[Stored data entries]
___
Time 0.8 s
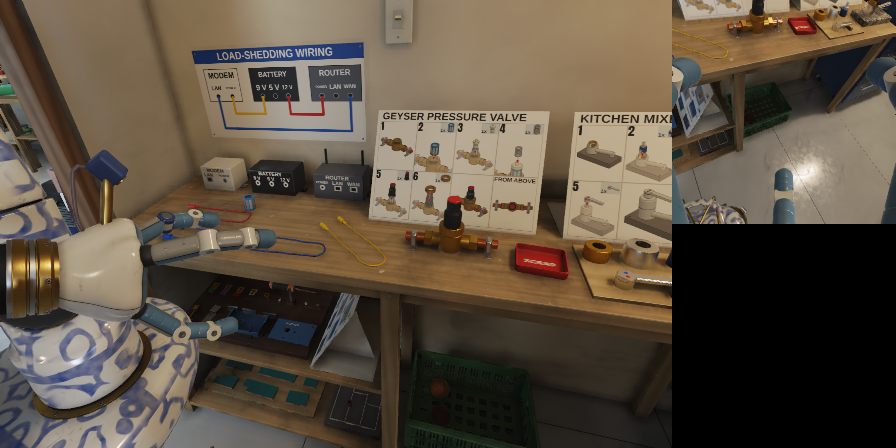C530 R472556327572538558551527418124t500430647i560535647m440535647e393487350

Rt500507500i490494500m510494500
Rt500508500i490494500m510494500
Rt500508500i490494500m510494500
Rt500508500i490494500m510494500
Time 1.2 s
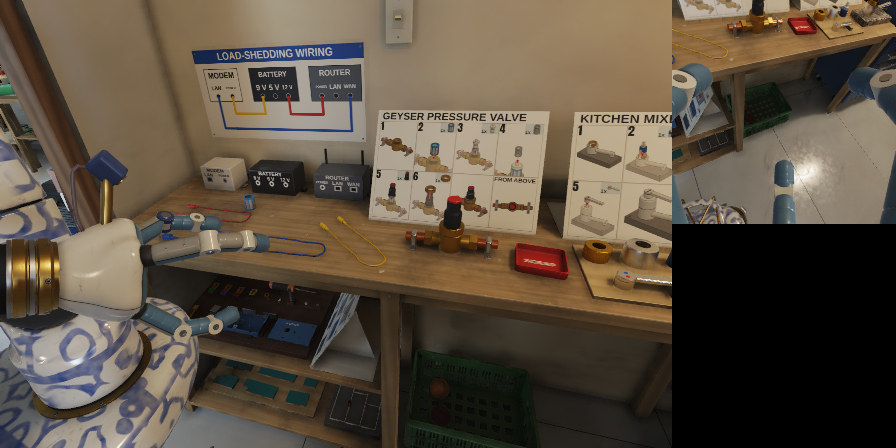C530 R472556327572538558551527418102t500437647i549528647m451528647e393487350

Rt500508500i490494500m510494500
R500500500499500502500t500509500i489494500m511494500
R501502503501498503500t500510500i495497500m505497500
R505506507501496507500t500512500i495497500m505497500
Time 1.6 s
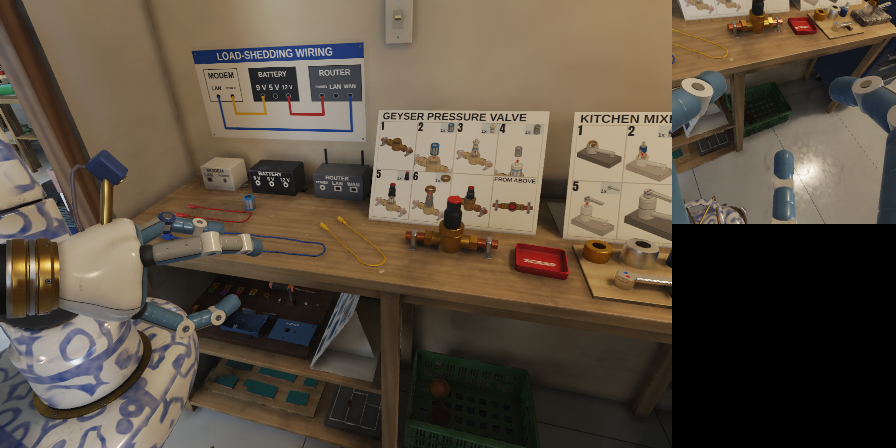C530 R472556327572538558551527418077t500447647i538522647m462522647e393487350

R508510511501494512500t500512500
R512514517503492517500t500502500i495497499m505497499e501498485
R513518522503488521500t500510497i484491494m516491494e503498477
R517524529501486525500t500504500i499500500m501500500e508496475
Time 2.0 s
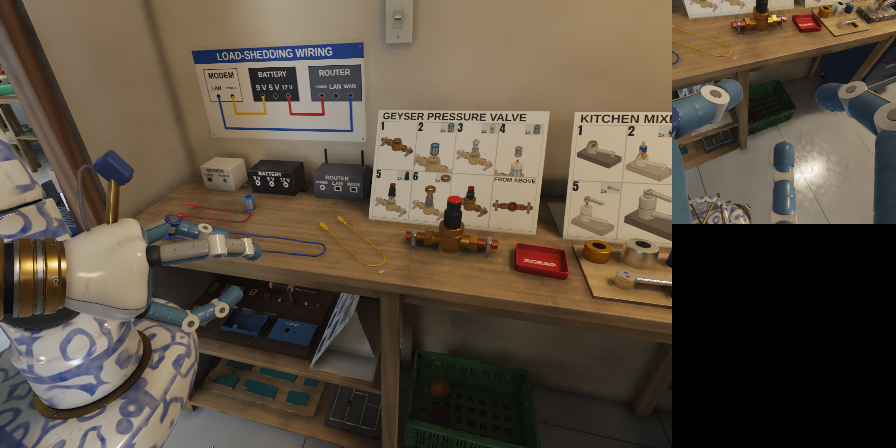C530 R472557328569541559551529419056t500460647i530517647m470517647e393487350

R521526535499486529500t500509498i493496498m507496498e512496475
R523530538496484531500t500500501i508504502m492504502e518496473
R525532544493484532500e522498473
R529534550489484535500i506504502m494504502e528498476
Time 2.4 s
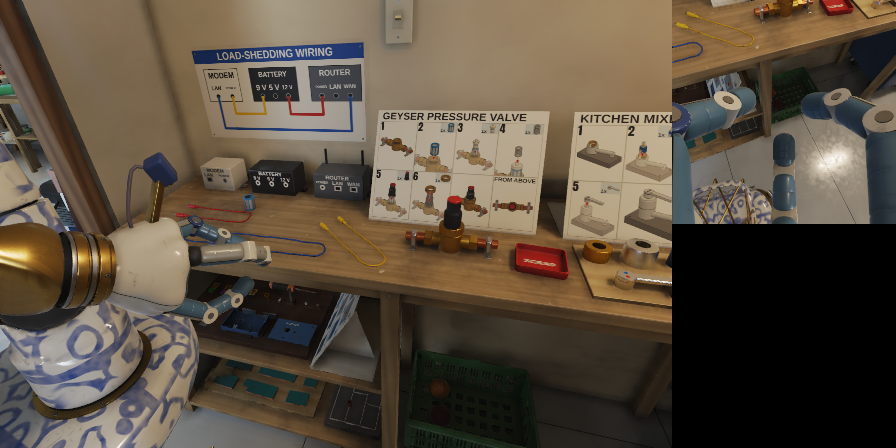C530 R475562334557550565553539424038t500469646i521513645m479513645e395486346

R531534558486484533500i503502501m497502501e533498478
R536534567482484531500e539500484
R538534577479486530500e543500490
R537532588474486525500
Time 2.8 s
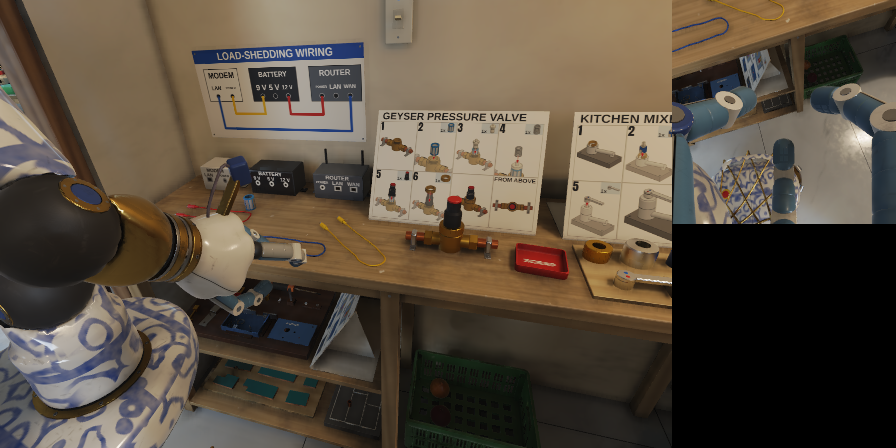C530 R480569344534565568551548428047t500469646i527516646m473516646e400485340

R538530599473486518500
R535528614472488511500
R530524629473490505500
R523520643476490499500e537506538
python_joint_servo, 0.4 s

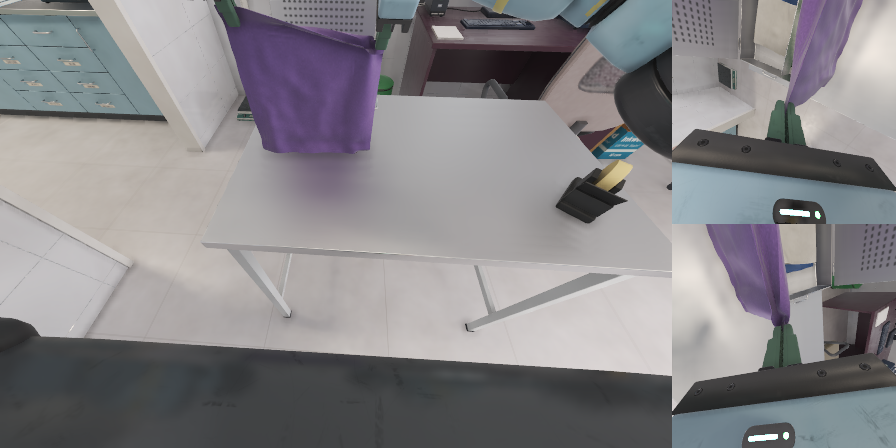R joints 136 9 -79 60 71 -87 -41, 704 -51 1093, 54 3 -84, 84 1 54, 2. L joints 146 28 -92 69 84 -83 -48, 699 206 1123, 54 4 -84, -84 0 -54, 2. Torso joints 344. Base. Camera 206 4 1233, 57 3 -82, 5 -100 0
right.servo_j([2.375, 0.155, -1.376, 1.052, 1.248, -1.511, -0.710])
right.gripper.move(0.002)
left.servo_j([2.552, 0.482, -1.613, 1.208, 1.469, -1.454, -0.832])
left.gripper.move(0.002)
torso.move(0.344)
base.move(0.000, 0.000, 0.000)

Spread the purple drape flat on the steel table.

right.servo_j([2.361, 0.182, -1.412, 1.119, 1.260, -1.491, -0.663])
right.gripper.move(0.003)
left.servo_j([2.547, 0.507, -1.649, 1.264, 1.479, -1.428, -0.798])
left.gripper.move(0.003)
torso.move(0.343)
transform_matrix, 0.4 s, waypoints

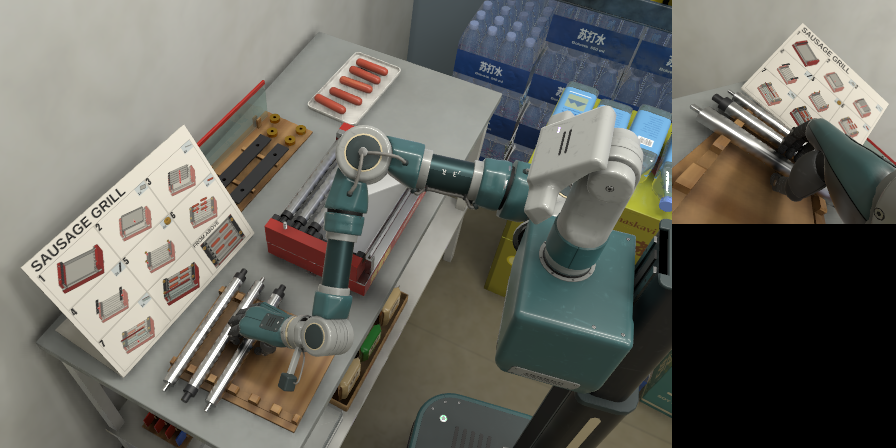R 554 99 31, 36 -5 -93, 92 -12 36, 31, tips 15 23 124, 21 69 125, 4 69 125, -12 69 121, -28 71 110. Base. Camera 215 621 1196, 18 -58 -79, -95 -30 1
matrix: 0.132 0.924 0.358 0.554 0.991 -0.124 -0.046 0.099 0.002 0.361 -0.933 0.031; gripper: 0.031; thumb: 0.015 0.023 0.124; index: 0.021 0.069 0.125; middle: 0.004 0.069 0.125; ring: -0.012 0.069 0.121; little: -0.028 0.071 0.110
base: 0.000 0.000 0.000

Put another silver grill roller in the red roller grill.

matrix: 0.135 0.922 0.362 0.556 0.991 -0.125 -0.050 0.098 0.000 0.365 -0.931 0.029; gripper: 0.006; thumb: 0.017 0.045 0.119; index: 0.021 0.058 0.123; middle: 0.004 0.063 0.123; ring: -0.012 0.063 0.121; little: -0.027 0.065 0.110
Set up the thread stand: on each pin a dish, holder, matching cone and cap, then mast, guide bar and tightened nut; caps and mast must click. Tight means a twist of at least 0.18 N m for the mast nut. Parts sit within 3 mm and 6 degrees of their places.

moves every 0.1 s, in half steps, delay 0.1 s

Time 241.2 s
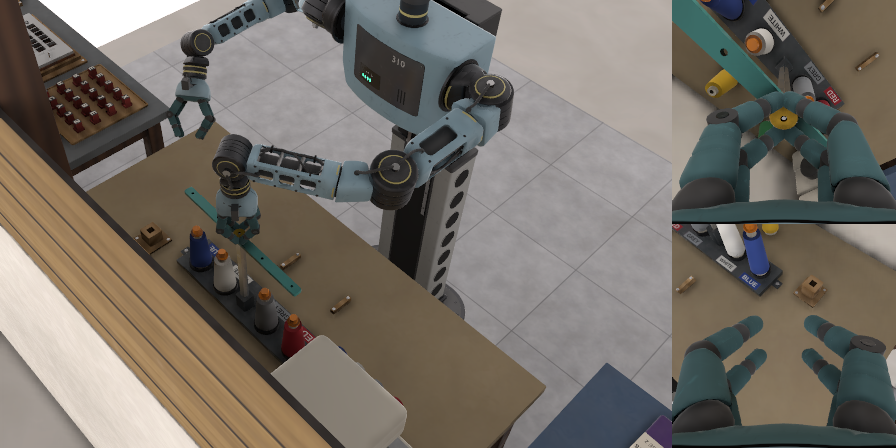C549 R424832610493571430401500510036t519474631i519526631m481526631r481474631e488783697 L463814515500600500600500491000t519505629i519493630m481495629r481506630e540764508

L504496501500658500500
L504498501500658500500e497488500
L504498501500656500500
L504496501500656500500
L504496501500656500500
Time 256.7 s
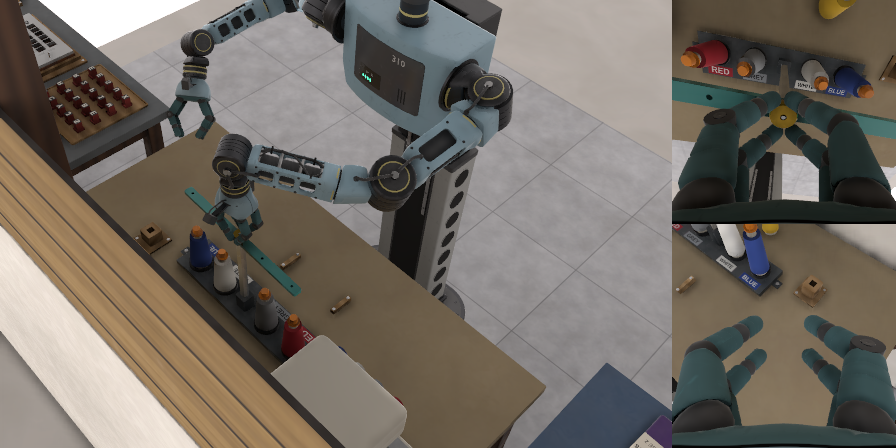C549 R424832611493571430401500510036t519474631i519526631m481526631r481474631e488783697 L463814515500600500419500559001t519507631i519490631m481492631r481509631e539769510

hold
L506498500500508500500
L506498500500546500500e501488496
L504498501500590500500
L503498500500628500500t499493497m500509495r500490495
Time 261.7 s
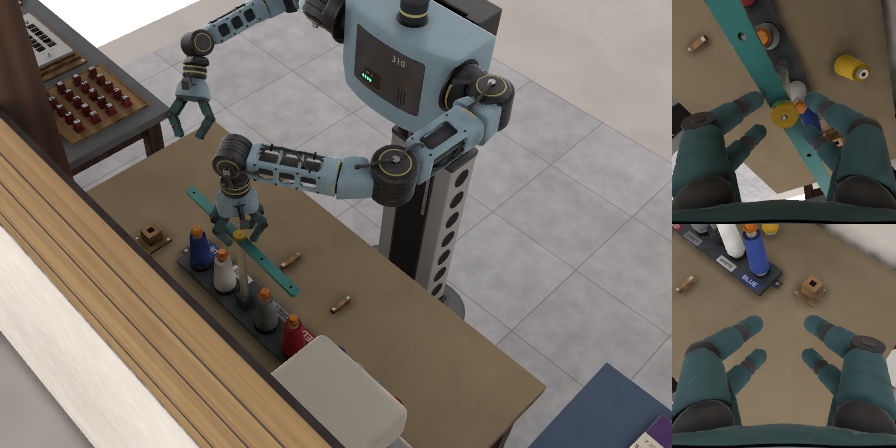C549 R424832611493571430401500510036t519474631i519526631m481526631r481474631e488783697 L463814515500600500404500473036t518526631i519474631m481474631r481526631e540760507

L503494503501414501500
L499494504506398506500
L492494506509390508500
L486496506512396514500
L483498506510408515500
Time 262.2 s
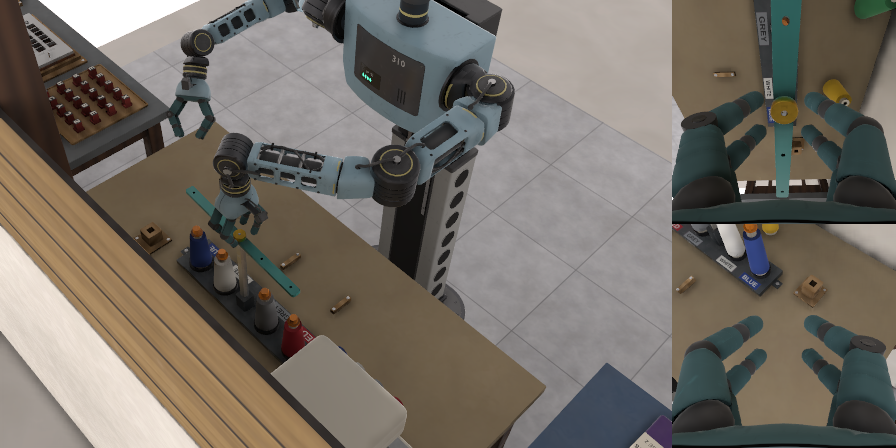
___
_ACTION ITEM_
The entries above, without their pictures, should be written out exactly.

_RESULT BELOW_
Time 0.8 s
C530 R472556327572538558551527418124t500430647i560535647m440535647e393487350

Rt500507500i490494500m510494500
Rt500508500i490494500m510494500
Rt500508500i490494500m510494500
Rt500508500i490494500m510494500
Time 1.2 s
C530 R472556327572538558551527418102t500437647i549528647m451528647e393487350

Rt500508500i490494500m510494500
R500500500499500502500t500509500i489494500m511494500
R501502503501498503500t500510500i495497500m505497500
R505506507501496507500t500512500i495497500m505497500
Time 1.6 s
C530 R472556327572538558551527418077t500447647i538522647m462522647e393487350

R508510511501494512500t500512500
R512514517503492517500t500502500i495497499m505497499e501498485
R513518522503488521500t500510497i484491494m516491494e503498477
R517524529501486525500t500504500i499500500m501500500e508496475
Time 2.0 s
C530 R472557328569541559551529419056t500460647i530517647m470517647e393487350

R521526535499486529500t500509498i493496498m507496498e512496475
R523530538496484531500t500500501i508504502m492504502e518496473
R525532544493484532500e522498473
R529534550489484535500i506504502m494504502e528498476
Time 2.4 s
C530 R475562334557550565553539424038t500469646i521513645m479513645e395486346

R531534558486484533500i503502501m497502501e533498478
R536534567482484531500e539500484
R538534577479486530500e543500490
R537532588474486525500
Time 2.8 s
C530 R480569344534565568551548428047t500469646i527516646m473516646e400485340

R538530599473486518500
R535528614472488511500
R530524629473490505500
R523520643476490499500e537506538
python_joint_servo, 0.4 s

R joints 136 9 -79 60 71 -87 -41, 704 -51 1093, 54 3 -84, 84 1 54, 2. L joints 146 28 -92 69 84 -83 -48, 699 206 1123, 54 4 -84, -84 0 -54, 2. Torso joints 344. Base. Camera 206 4 1233, 57 3 -82, 5 -100 0
right.servo_j([2.375, 0.155, -1.376, 1.052, 1.248, -1.511, -0.710])
right.gripper.move(0.002)
left.servo_j([2.552, 0.482, -1.613, 1.208, 1.469, -1.454, -0.832])
left.gripper.move(0.002)
torso.move(0.344)
base.move(0.000, 0.000, 0.000)

Spread the purple drape flat on the steel table.

right.servo_j([2.361, 0.182, -1.412, 1.119, 1.260, -1.491, -0.663])
right.gripper.move(0.003)
left.servo_j([2.547, 0.507, -1.649, 1.264, 1.479, -1.428, -0.798])
left.gripper.move(0.003)
torso.move(0.343)
transform_matrix, 0.4 s, waypoints

R 554 99 31, 36 -5 -93, 92 -12 36, 31, tips 15 23 124, 21 69 125, 4 69 125, -12 69 121, -28 71 110. Base. Camera 215 621 1196, 18 -58 -79, -95 -30 1
matrix: 0.132 0.924 0.358 0.554 0.991 -0.124 -0.046 0.099 0.002 0.361 -0.933 0.031; gripper: 0.031; thumb: 0.015 0.023 0.124; index: 0.021 0.069 0.125; middle: 0.004 0.069 0.125; ring: -0.012 0.069 0.121; little: -0.028 0.071 0.110
base: 0.000 0.000 0.000

Put another silver grill roller in the red roller grill.

matrix: 0.135 0.922 0.362 0.556 0.991 -0.125 -0.050 0.098 0.000 0.365 -0.931 0.029; gripper: 0.006; thumb: 0.017 0.045 0.119; index: 0.021 0.058 0.123; middle: 0.004 0.063 0.123; ring: -0.012 0.063 0.121; little: -0.027 0.065 0.110
Set up the thread stand: on each pin a dish, holder, matching cone and cap, then mast, guide bar and tightened nut; caps and mast must click. Tight means a twist of at least 0.18 N m for the mast nut. Parts sit within 3 mm and 6 degrees of their places.

moves every 0.1 s, in half steps, delay 0.1 s

Time 241.2 s
C549 R424832610493571430401500510036t519474631i519526631m481526631r481474631e488783697 L463814515500600500600500491000t519505629i519493630m481495629r481506630e540764508

L504496501500658500500
L504498501500658500500e497488500
L504498501500656500500
L504496501500656500500
L504496501500656500500
Time 256.7 s
C549 R424832611493571430401500510036t519474631i519526631m481526631r481474631e488783697 L463814515500600500419500559001t519507631i519490631m481492631r481509631e539769510

hold
L506498500500508500500
L506498500500546500500e501488496
L504498501500590500500
L503498500500628500500t499493497m500509495r500490495
Time 261.7 s
C549 R424832611493571430401500510036t519474631i519526631m481526631r481474631e488783697 L463814515500600500404500473036t518526631i519474631m481474631r481526631e540760507

L503494503501414501500
L499494504506398506500
L492494506509390508500
L486496506512396514500
L483498506510408515500
Time 262.2 s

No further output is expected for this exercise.